1. Performance Milestones:
Future Wave Management, Inc. will be granted warrants based on the following performance milestones.
     A ) 150,000 warrants upon product completion of FDA product trials and receipt of all necessary FDA approvals.
     B.) 250,000 warrants when the company raises 5 million in equity at a price above $.22/share.
     C.) 100,000 warrants when the company signs a distribution agreement for the E2 collector.
     D.) 250,000 warrants when the company’s stock price trades above $.30 for 45 out of 60 trading days.
     E.) 250,000 warrants when the company’s stock price trades above $.50 for 45 out of 60 trading days
     F.) 500,000 warrants when the company’s stock price trades above $1.00 for 45 out of 60 trading days.
All the warrants listed in categories 1. (A) through (F) will have an exercise price at a 33% discount to the average closing price of the company’s stock price during the prior forty five days before the target as described above is reached.
2. Revenue Milestones:
     A.) Future Wave Management, Inc. will be granted 500,000 warrants when the company’s revenue reaches $20 million and 500,000 warrants when the company’s revenue reaches $50 million. Exercise price will be at a 33% discount to the average trading price of the company’s stock for a period of 45 days prior to the attainment of the revenue milestones.

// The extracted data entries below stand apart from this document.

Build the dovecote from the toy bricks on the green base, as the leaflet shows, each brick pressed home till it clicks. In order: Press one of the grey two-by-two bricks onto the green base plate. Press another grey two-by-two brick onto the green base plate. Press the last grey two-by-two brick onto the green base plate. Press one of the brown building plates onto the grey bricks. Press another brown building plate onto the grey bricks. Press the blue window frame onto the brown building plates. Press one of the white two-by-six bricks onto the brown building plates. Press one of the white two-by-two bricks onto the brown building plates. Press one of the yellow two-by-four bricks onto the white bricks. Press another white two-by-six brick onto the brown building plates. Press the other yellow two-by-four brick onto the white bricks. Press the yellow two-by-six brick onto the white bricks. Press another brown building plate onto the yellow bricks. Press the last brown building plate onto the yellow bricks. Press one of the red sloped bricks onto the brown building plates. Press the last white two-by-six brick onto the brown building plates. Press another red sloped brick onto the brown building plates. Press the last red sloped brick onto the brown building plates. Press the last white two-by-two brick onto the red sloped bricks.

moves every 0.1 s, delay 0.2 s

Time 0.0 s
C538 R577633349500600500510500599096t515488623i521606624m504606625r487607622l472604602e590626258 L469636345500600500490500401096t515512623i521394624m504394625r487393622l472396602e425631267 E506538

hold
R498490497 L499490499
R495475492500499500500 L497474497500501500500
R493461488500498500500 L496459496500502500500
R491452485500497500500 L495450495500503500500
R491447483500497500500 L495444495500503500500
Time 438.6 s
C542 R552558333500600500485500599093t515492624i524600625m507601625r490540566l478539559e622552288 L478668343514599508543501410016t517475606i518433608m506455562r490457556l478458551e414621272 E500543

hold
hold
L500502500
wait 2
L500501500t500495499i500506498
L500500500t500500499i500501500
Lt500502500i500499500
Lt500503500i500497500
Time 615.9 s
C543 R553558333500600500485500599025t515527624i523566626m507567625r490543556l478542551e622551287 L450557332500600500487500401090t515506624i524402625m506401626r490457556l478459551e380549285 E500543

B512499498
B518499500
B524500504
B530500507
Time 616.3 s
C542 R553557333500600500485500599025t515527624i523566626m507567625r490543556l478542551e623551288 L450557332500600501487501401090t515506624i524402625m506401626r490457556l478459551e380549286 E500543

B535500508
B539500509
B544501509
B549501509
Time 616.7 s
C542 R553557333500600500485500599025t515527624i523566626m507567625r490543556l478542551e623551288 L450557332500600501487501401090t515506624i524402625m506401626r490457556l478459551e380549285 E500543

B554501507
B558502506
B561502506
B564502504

3. Acquisition of Company:
     A.) Future Wave Management, Inc. will receive 1.25 million warrants to purchase the company’s stock at $.25 if the company is acquired for more than $1.00.
     B.) Future Wave Management, Inc. will receive 1.75 million warrants to purchase the company’s stock at $.50 if the company is acquired for more than $2.00
     C.) Future Wave Management, Inc. will receive 2.5 million warrants each to purchase the company’s stock at $.75 if the company is acquired for more than $3,00.